YAMAHA YZ 250FX - MALANG : Hot Cam & Kompresi 13,5 : 1 Modal Fight vs Rider Bule

SETELAH MARAK dan berlangsung dengan status menjadi even tunggal supermoto dan tak lagi menjadi kelas eksebisi di road race, crosser aktif makin banyak turun dan ikut berlaga. Sipnya tak ada lagi istilah jawara,


"optimis Edit Wahid Dinaryo rider yang berlaga di kelas SM 250 cc open asal tim WTJ Samarinda, Malang. Putra H. Udin itu di tahun 2016 kejuaraan FIM Asia Supermoto sukses jadi jawara ke 3, menghadapi rider dunia. Dan pekan silam di even ISC, Edit mesti puas di urutan ke 6.

Itu lantaran, sirkuit yang diaplikasi tekhnikal. Sehingga, membutuhkan adaptasi baru lagi, untuk menekuk kuda besi ber-wheelbase panjang di handycap tajam. Kendati brake assy sudah dikanibal dari Yamaha R1 berlabel Bremboo.



Tuner kawak Kuncung asal Malang, yang memback up kuda besi pacuan Edit, mulai meraba dan merubah tipikal power untuk menyesuaikan tipikal sirkuit supermoto terbaru. Disini HP dan torsi berusaha dimuntahkan sebanding, sejak di gasingan bawah dan tengah.

Pasalnya, kebutuhan power mesin tak lagi ditujukan untuk melawan tebalnya gravel dan pasir. Konteks demikian ini, konversi distribusi power mesin dialihkan pada percepatan gigi 1 sampai 5 lebih rata.

Termasuk pada pacuan Edit, yang kini mengusung perbandingan kompresi 13,5 : 1, yang diback up piston Wiseco dengan spesifikasi perbandingan kompresi 12,7 : 1. Jadi, disini ada perubahan tinggi blok silinder yang dipangkas 0,8 mm.

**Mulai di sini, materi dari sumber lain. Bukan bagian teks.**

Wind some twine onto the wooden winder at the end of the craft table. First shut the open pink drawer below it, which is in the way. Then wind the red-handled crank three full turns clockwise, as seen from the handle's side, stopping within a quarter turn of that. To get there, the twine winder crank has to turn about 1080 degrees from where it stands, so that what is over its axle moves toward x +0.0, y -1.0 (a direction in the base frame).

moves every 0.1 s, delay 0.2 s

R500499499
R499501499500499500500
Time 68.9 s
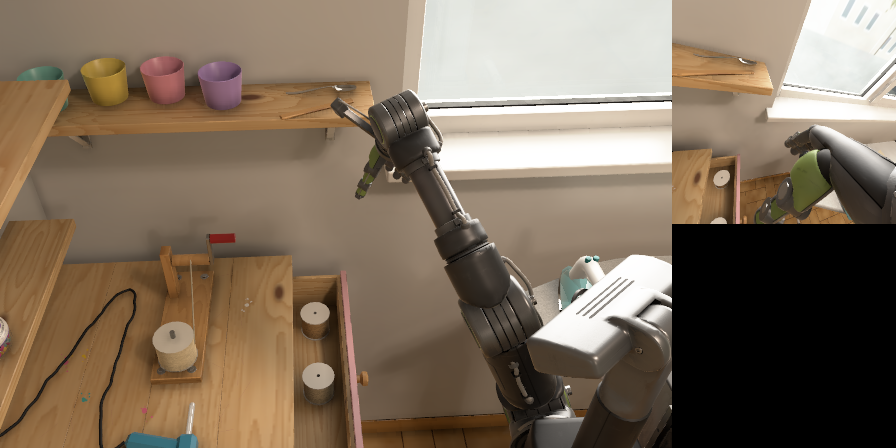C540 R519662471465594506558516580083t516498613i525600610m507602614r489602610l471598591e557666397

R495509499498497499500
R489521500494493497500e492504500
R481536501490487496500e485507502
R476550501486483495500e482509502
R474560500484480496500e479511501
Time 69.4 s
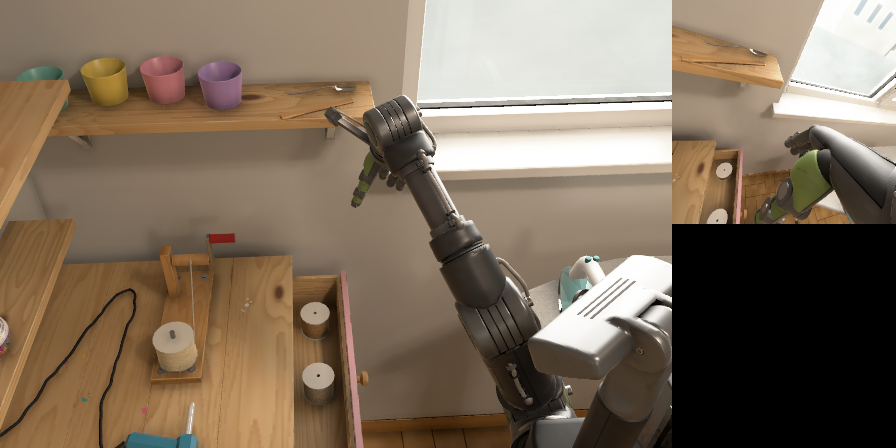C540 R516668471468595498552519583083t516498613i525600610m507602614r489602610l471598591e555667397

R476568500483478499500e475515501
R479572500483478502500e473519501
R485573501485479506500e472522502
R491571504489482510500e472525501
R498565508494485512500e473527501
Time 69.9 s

Aplikasi piston Wiseco juga berdasar dari susunan ring kompresi no 1 lebih tinggi dibanding standarnya. "Sehingga, ada perbandingan tenaga yang signifikan, "urai Edit.

Piranti silinder cop lain, masih digawangi katup versi titanium dengan diameter sama, termasuk ruang bakar masih bertahan standar. Disuport camshaft jenis Hot Cam, dengan final seting clearencenya tetap dikondisikan lebih rapat, untuk mempersingkat over lap.

"Sebab, power produktif lebih dibutuhkan buat mengawal gasingan bawah, sesuai dengan request Edit, "urai Kuncung yang meremap ECU orsi spesial dongkrak gasingan bawah.

Sisi lain, porting intake dipoles ulang dan cenderung dibuat landai, sehubungan dengan konfigurasi mesin yang menganut vertical axis 6,2 derajat. Suplai gas segar dari kombinasi air intake tipe twin air powerflow kit dan injector aftermarket 12 hole, serta throttle body standar.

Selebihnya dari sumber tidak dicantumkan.